By using specify codeblocks, you can describe any piece of a test. This makes tests much cleaner and comprehensible for everyone in your team.

Code inside specify blocks is isolated. In the example above, any changes to $this->user will not be reflected in other code blocks as it is marked with @specify annotation.

Also, you may add Codeception\Verify for BDD-style assertions. This tiny library adds more readable assertions, which is quite nice, if you are always confused about which argument in assert calls is expected and which one is actual:

<?php
verify($user->getName())->equals('john');

Domain Assertions

The more complicated your domain is the more explicit your tests should be. With DomainAssert library you can easily create custom assertion methods for unit and integration tests.

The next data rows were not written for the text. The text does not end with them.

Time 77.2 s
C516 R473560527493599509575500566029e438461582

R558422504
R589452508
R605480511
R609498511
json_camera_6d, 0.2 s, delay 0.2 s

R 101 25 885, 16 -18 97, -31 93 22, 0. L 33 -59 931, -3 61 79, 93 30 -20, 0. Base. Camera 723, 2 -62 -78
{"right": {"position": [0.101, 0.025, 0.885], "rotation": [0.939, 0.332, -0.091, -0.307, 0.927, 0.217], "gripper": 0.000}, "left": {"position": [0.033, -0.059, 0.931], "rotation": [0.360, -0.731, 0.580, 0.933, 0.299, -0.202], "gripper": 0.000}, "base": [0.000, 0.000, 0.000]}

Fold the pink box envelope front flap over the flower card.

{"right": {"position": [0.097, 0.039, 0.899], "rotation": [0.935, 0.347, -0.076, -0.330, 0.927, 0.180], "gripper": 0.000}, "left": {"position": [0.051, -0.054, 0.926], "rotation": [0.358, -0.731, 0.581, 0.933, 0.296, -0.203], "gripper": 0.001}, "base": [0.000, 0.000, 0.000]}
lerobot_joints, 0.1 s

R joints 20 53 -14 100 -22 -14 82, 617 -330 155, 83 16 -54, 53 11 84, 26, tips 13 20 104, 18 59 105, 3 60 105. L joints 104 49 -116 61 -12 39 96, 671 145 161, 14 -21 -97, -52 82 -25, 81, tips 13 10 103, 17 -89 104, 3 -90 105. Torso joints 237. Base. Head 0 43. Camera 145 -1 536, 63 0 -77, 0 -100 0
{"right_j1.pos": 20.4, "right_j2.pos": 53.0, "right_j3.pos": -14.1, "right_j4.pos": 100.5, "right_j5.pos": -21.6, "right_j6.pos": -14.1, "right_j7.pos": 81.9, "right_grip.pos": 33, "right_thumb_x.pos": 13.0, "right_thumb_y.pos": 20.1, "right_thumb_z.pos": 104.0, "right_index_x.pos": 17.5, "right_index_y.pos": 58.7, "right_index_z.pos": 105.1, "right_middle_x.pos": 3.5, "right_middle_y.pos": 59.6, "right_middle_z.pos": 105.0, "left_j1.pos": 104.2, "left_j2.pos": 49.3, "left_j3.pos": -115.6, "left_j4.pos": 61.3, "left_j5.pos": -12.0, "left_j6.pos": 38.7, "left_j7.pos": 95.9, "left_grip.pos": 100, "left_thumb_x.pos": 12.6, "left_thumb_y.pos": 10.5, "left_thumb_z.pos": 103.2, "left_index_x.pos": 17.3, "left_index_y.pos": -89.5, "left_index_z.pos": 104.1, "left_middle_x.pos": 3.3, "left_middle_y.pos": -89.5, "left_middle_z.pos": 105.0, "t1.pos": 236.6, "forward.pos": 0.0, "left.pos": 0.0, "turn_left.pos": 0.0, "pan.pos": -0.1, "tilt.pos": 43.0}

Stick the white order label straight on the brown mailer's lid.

It allows to reuse business rules inside assertion methods:

<?php
$user = new User;

// simple custom assertions below:
$this->assertUserIsValid($user);
$this->assertUserIsAdmin($user);

// use combined explicit assertion
// to tell what you expect to check
$this->assertUserCanPostToBlog($user, $blog);
// instead of just calling a bunch of assertions
$this->assertNotNull($user);
$this->assertNotNull($blog);
$this->assertContain($user, $blog->getOwners());

With custom assertion methods you can improve readability of your tests and keep them focused around the specification.

AspectMock

AspectMock is an advanced mocking framework which allows you to replace any methods of any class in a test. Static methods, class methods, date and time functions can be easily replaced with AspectMock. For instance, you can test singletons!

<?php
public function testSingleton()
{
	$class = MySingleton::getInstance();
	$this->assertInstanceOf('MySingleton', $class);
	test::double('MySingleton', ['getInstance' => new DOMDocument]);
	$this->assertInstanceOf('DOMDocument', $class);
}

Conclusion

PHPUnit tests are first-class citizens in test suites. Whenever you need to write and execute unit tests, you don’t need to install PHPUnit separately, but use Codeception directly to execute them. Some nice features can be added to common unit tests by integrating Codeception modules. For most unit and integration testing, PHPUnit tests are enough. They run fast, and are easy to maintain.